Cognitive and behavioral aspects of Alzheimer's disease are critical for understanding its impact on patients and developing effective interventions. Vockert et al. explored the cognitive reserve hypothesis, demonstrating that higher personalized fMRI-based cognitive reserve scores can mitigate the effects of AD pathology on cognitive decline, suggesting that educational and lifestyle factors play a significant role in cognitive resilience (ref: Vockert doi.org/10.1038/s41467-024-53360-9/). This highlights the potential for cognitive training and educational interventions to enhance cognitive function in at-risk populations. Gleason et al. investigated the long-term cognitive effects of menopausal hormone therapy, finding no significant impact on cognitive performance over a decade, which raises questions about the efficacy of hormonal interventions in cognitive health (ref: Gleason doi.org/10.1371/journal.pmed.1004435/). Khodadadi Arpanahi et al. conducted a comprehensive study on the progression of Alzheimer's disease using resting-state fMRI, revealing dynamic changes in brain connectivity that correlate with disease stages (ref: Khodadadi Arpanahi doi.org/10.1016/j.arr.2024.102590/). Additionally, Mackin et al. examined cortico-limbic volume abnormalities in late-life depression, finding distinct patterns compared to amyloid pathology, which could inform differential diagnosis and treatment strategies (ref: Mackin doi.org/10.1038/s41380-024-02677-4/). These studies collectively underscore the importance of understanding cognitive and behavioral dimensions of AD to inform clinical practice and improve patient outcomes.
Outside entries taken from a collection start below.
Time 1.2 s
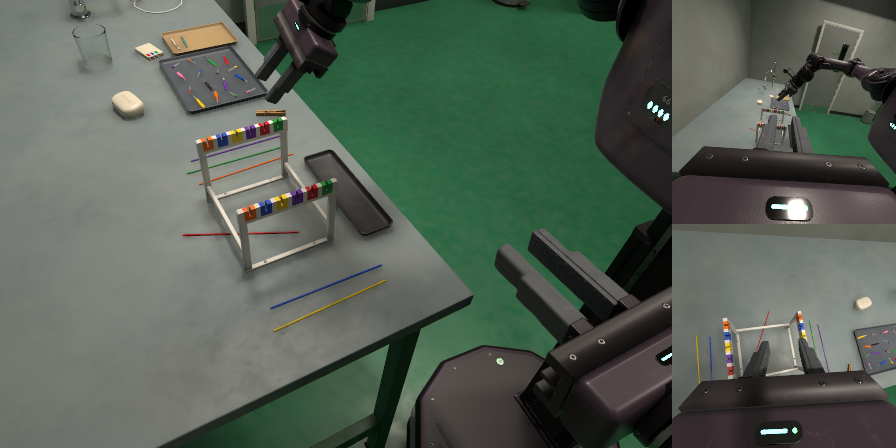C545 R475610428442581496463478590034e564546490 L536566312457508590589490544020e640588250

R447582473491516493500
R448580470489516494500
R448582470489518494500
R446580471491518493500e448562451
Translational research in Alzheimer's disease focuses on bridging the gap between laboratory findings and clinical applications. Zha et al. elucidated the gut-microbiome-brain axis, demonstrating how microbiota-derived lysophosphatidylcholine can alleviate AD pathology, suggesting dietary interventions as a potential therapeutic avenue (ref: Zha doi.org/10.1016/j.cmet.2024.10.006/). This highlights the importance of integrating microbiome research into AD treatment strategies. Guo et al. investigated the role of lipidated ApoE in AD, revealing how specific isoforms interact with receptors to influence neurodegeneration, which could inform targeted therapies aimed at modulating lipid metabolism (ref: Guo doi.org/10.1016/j.cell.2024.10.027/). Salloway et al. provided insights into amyloid-related imaging abnormalities (ARIA) in clinical trials, emphasizing the need for careful monitoring of these effects in patients undergoing treatment with anti-amyloid therapies (ref: Salloway doi.org/10.1001/jamaneurol.2024.3937/). Panek et al. introduced a novel drug candidate that modulates cholinergic and GABAergic neurotransmission, representing a promising approach for palliative treatment in AD (ref: Panek doi.org/10.1002/anie.202420510/). These studies collectively illustrate the critical role of translational research in developing effective interventions for Alzheimer's disease, emphasizing the need for a multidisciplinary approach that incorporates genetic, environmental, and therapeutic factors.